En Turquie, Erdogan nomme un nouveau gouverneur de la Banque centrale


Aucune raison officielle n’a été donnée pour expliquer cette décision. La Banque centrale de Turquie venait de relever son principal taux directeur, ce que j’appréciais pas le président Erdogan.

Le président Recep Tayyip Erdogan a limogé samedi le gouverneur de la Banque centrale de Turquie quelques mois seulement après l’avoir nommé, au risque d’aggraver l’inquiétude des marchés quant à l’indépendance de cette institution.

Un éditorialiste proche du pouvoir comme gouverneur

Dans un décret présidentiel publié dans la nuit du vendredi à samedi, Recep Tayyip Erdogan a annoncé le remplacement de Naci Agbal, un ancien ministre des Finances apprécié des économistes, par Sahap Kavcioglu, un ex-responsable politique et éditorialiste proche du pouvoir.

Si aucune raison officielle n’a été avancée, ce remplacement brutal intervient deux jours après que la banque centrale de Naci Agbal a relevé de 200 points de base son principal taux directeur, à 19%, une mesure de lutte contre l’inflation saluée par les marchés.

Mais le chef de l’Etat, partisan d’une forte croissance alimentée par des crédits bon marché, a toujours son opposition aux taux d’intérêt élevés.

Il les qualifie ainsi régulièrement de « père et mère de tous les maux » et affirme, à rebours des théories économiques classiques, qu’ils favorisent l’inflation.

Naci Agbal avait été nommé en novembre, dans le cadre d’une refonte de l’équipe économique à la tête du pays dans un contexte de difficultés croissantes avec notamment une inflation élevée et une érosion de la livre turque.

La crédibilité de la Banque centrale en question

S’il n’est pas parvenu à freiner l’inflation, qui a atteint 15,6% en février en rythme annuel, Naci Agbal a réussi en quelques mois à redonner de la crédibilité à la banque centrale, une institution dont l’indépendance a été mis à mal ces dernières années.

Pendant son mandat, il a relevé le taux directeur de la banque centrale de 875 points de base au total.

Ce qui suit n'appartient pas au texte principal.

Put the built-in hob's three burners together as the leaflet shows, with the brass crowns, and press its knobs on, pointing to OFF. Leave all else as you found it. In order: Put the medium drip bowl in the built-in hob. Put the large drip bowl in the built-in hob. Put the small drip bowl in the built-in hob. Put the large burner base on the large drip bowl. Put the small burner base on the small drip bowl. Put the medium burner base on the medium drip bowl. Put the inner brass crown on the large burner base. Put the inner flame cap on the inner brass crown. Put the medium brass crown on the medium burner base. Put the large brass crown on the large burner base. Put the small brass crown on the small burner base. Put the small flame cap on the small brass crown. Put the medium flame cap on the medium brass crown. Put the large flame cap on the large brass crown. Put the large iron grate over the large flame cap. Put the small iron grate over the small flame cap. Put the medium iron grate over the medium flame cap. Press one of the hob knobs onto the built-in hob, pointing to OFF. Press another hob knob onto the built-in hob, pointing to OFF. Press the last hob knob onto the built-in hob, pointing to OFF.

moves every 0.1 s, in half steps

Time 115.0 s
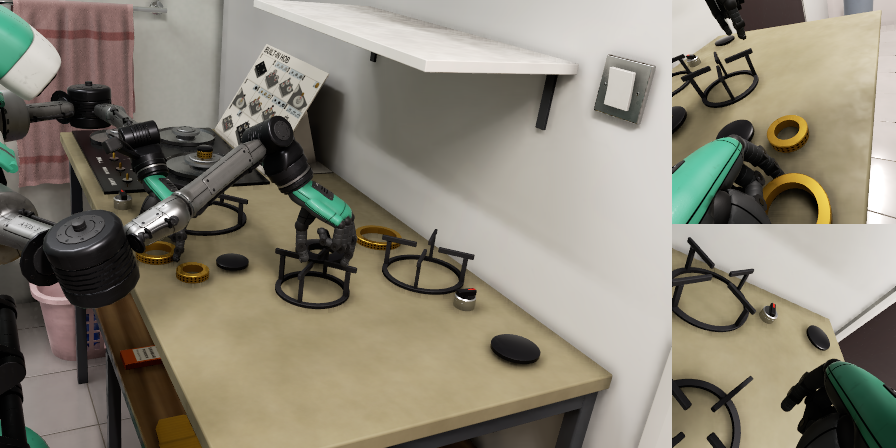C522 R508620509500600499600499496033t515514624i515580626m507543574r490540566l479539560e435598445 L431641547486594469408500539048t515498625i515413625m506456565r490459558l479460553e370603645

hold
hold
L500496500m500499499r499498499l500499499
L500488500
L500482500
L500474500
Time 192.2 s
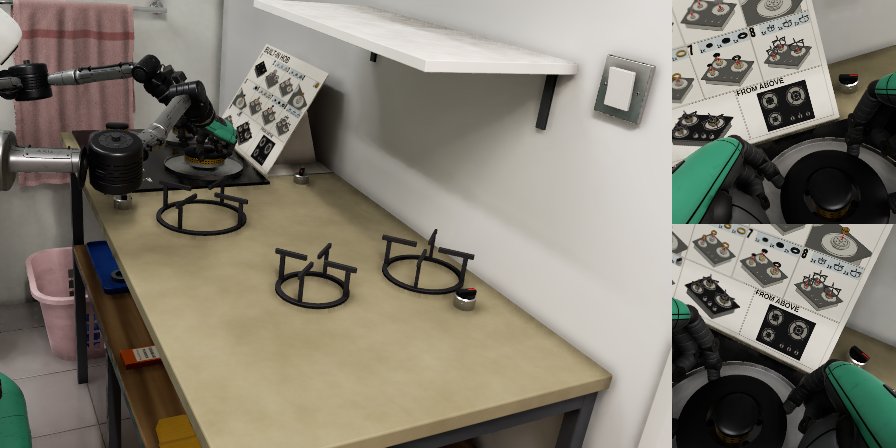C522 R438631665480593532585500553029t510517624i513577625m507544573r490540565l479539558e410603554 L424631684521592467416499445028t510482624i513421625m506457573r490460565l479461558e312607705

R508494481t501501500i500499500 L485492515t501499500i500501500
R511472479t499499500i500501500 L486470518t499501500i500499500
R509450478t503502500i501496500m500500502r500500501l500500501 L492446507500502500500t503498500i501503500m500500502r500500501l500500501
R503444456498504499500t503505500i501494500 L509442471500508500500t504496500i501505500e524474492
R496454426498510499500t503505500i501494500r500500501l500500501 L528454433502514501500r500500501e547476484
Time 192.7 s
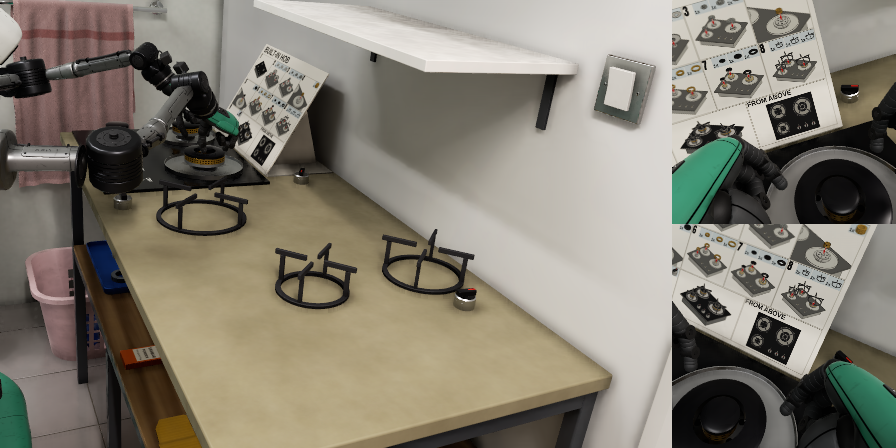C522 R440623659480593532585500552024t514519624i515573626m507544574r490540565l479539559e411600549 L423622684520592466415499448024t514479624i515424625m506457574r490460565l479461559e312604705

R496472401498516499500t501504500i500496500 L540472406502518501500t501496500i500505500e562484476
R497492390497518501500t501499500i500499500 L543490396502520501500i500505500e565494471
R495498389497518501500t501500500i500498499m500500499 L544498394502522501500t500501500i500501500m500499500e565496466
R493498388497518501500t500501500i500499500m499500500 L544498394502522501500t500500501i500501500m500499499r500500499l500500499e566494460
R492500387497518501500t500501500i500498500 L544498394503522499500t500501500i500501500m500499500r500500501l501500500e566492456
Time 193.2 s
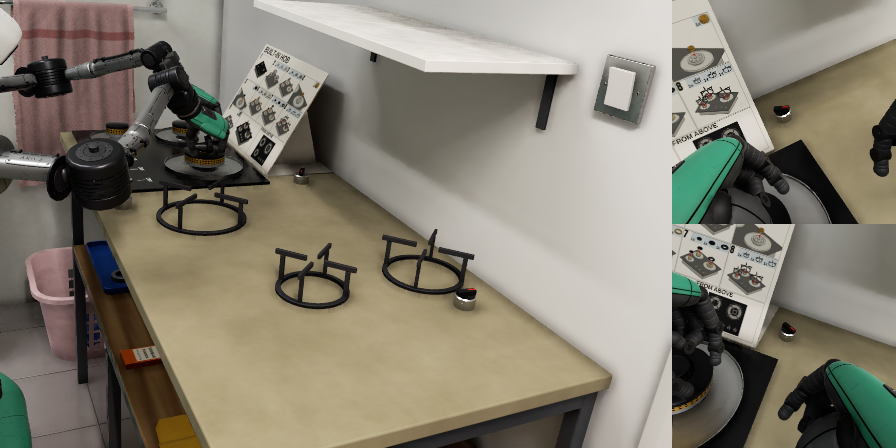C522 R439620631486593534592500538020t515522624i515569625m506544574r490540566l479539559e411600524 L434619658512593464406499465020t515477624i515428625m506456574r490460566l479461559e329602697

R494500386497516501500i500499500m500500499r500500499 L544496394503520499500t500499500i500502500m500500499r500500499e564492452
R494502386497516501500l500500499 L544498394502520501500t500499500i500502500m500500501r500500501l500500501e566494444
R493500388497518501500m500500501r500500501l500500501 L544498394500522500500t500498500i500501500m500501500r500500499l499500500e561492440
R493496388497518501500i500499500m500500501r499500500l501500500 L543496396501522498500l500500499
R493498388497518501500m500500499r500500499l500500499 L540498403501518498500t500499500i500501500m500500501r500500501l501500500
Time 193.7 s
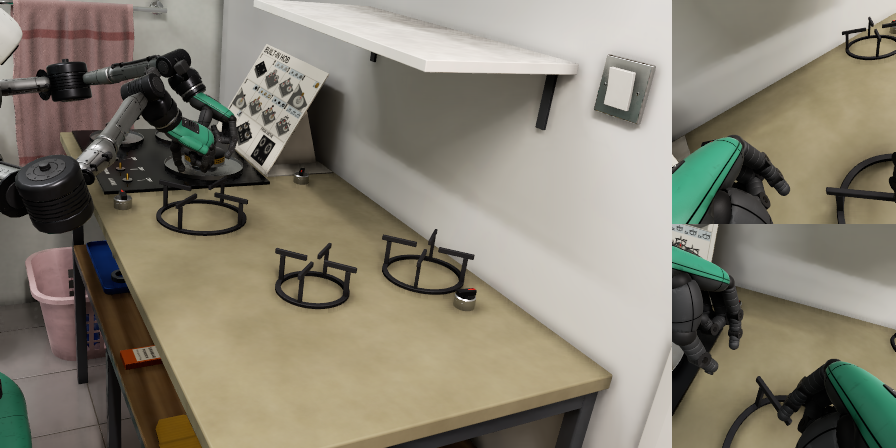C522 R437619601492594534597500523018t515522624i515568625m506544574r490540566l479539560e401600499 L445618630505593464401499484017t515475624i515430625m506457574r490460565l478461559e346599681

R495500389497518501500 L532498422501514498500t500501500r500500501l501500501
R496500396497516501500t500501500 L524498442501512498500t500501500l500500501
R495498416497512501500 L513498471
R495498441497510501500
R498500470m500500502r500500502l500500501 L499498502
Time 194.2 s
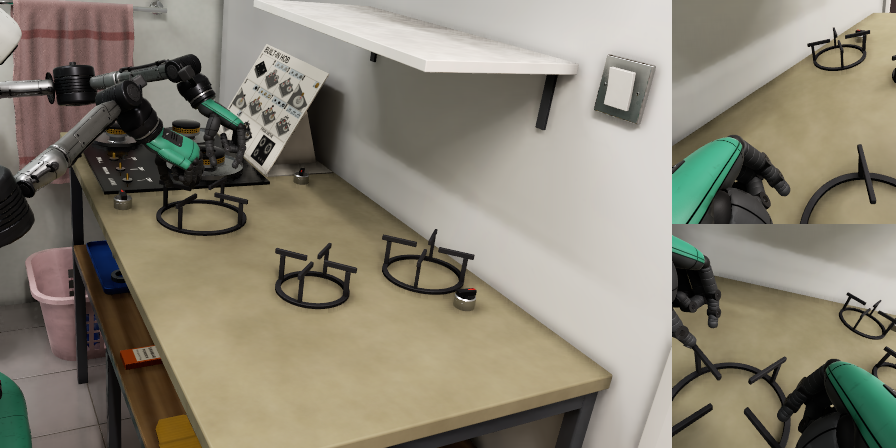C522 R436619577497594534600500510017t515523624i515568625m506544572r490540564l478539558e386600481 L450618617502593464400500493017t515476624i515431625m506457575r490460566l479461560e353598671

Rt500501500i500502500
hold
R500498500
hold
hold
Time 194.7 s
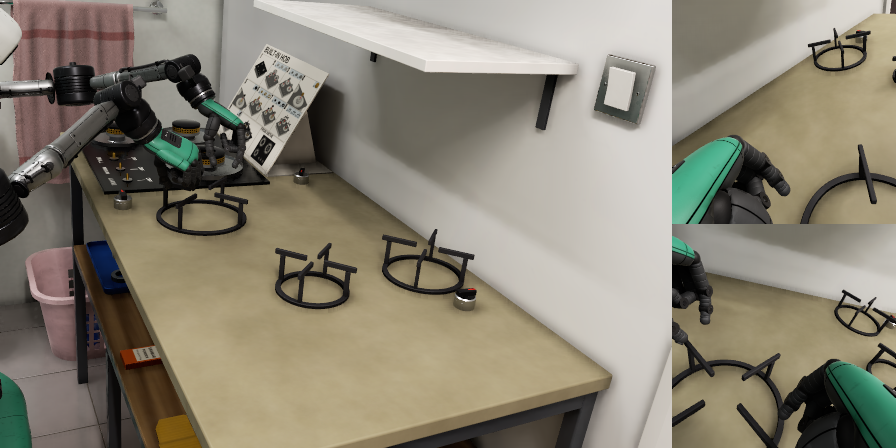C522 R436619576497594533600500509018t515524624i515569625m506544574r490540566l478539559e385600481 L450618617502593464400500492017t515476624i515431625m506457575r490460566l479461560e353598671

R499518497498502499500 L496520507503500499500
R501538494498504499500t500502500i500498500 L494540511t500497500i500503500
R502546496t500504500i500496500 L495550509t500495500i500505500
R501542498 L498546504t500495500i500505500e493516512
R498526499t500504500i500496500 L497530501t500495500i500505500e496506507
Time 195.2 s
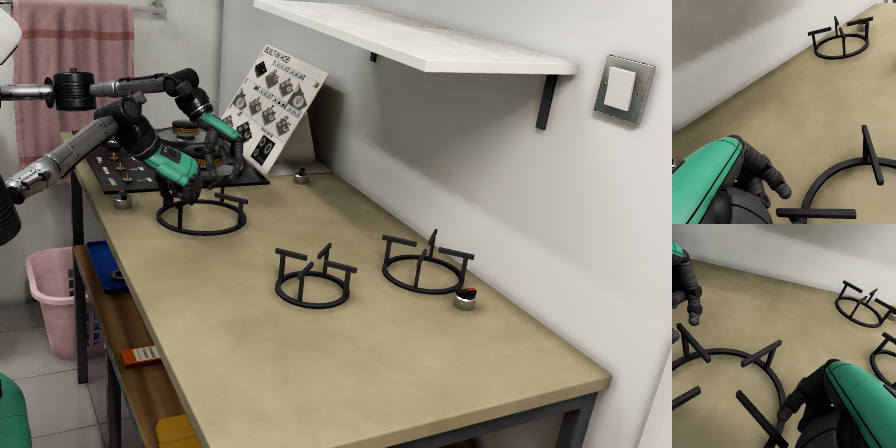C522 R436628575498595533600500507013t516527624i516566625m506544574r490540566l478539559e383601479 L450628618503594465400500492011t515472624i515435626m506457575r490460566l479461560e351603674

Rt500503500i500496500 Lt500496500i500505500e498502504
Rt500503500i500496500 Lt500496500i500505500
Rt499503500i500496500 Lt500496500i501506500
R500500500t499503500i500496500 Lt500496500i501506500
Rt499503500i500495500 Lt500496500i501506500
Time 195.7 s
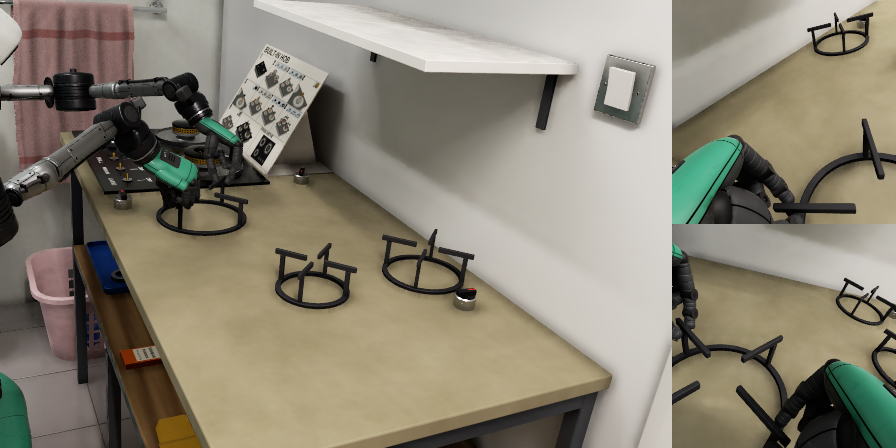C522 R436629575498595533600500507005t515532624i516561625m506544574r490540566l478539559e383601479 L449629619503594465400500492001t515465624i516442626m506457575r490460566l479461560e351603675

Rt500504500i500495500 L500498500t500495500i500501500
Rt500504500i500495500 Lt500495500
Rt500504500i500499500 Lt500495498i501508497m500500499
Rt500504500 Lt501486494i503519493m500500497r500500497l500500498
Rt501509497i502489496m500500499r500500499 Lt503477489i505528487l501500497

Naci Agbal est « un bon économiste (…) qui a pris des décisions difficiles, mais bonnes, dans l’intérêt de la Turquie », a salué Timothy Ash, analyste à BlueBay Asset Management, qualifiant son limogeage de « décision vraiment stupide « .

Après le remplacement de Naci Agbal, « une chute brutale de la livre turque (à la réouverture des marchés de changement) lundi semble inévitable », a estimé le cabinet Capital Economics dans une note.

La décision du président Erdogan laisse peu de place au doute sur le fait qu’il considère tous les pouvoirs en Turquie et que cela se traduira par une baisse des taux (de la banque centrale). Cela ne fera qu’aggraver l’inflation « , at-il ajouté.

Un quatrième gouverneur en moins de deux ans

Sahap Kavcioglu, dont la nomination est tombée après la fermeture des marchés financiers, est devenu le quatrième gouverneur de la banque centrale nommée depuis juillet 2019.

Economiste et ancien député du parti au pouvoir, il avait signé en février un billet d’opinion dans le quotidien pro-gouvernemental Yeni Safak dans lequel il estimait que la banque centrale ne devrait pas insister pour mettre en place une politique de taux d’intérêt , car cela conduirait selon lui à plus d’inflation.

La livre turque avait regagné environ 15% de sa valeur face au dollar depuis l’entrée en fonctions de Naci Agbal en novembre et le changement d’équipe économique, qui avait également vu la démission du gendre de Recep Tayyip Erdogan, Berat Albayrak, du poste de ministre des Finances.